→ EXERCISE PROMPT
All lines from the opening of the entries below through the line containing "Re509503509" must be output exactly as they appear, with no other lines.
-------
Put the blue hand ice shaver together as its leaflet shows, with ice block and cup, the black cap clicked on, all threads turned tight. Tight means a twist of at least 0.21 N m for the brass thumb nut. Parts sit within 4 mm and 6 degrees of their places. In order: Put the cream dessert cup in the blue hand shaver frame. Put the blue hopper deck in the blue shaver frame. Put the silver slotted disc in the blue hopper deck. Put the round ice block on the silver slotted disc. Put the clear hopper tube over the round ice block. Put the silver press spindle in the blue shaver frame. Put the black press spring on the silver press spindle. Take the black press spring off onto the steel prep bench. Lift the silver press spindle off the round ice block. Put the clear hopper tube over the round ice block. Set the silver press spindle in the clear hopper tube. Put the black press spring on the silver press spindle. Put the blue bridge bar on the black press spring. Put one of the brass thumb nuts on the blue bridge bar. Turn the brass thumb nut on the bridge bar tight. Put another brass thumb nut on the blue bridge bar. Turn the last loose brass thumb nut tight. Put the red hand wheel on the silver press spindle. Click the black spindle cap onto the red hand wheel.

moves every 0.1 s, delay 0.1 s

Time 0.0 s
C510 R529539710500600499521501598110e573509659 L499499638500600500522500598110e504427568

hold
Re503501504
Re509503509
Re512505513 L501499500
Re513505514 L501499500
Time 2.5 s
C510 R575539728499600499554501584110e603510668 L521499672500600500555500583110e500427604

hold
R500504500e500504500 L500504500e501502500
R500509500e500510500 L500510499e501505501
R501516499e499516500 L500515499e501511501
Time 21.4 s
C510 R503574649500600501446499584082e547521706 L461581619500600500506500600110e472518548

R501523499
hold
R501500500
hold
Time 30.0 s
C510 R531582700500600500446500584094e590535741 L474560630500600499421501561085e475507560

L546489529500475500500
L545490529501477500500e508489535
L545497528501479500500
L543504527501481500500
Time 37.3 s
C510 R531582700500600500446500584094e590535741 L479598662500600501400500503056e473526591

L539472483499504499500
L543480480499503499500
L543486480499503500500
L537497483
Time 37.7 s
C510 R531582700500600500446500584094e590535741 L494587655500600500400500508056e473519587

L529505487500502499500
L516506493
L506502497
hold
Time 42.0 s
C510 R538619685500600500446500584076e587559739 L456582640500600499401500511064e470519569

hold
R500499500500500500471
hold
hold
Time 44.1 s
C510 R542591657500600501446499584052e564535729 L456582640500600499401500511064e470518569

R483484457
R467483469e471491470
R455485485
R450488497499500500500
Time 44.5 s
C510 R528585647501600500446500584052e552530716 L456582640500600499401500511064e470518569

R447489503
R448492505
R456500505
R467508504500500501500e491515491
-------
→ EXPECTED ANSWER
Put the blue hand ice shaver together as its leaflet shows, with ice block and cup, the black cap clicked on, all threads turned tight. Tight means a twist of at least 0.21 N m for the brass thumb nut. Parts sit within 4 mm and 6 degrees of their places. In order: Put the cream dessert cup in the blue hand shaver frame. Put the blue hopper deck in the blue shaver frame. Put the silver slotted disc in the blue hopper deck. Put the round ice block on the silver slotted disc. Put the clear hopper tube over the round ice block. Put the silver press spindle in the blue shaver frame. Put the black press spring on the silver press spindle. Take the black press spring off onto the steel prep bench. Lift the silver press spindle off the round ice block. Put the clear hopper tube over the round ice block. Set the silver press spindle in the clear hopper tube. Put the black press spring on the silver press spindle. Put the blue bridge bar on the black press spring. Put one of the brass thumb nuts on the blue bridge bar. Turn the brass thumb nut on the bridge bar tight. Put another brass thumb nut on the blue bridge bar. Turn the last loose brass thumb nut tight. Put the red hand wheel on the silver press spindle. Click the black spindle cap onto the red hand wheel.

moves every 0.1 s, delay 0.1 s

Time 0.0 s
C510 R529539710500600499521501598110e573509659 L499499638500600500522500598110e504427568

hold
Re503501504
Re509503509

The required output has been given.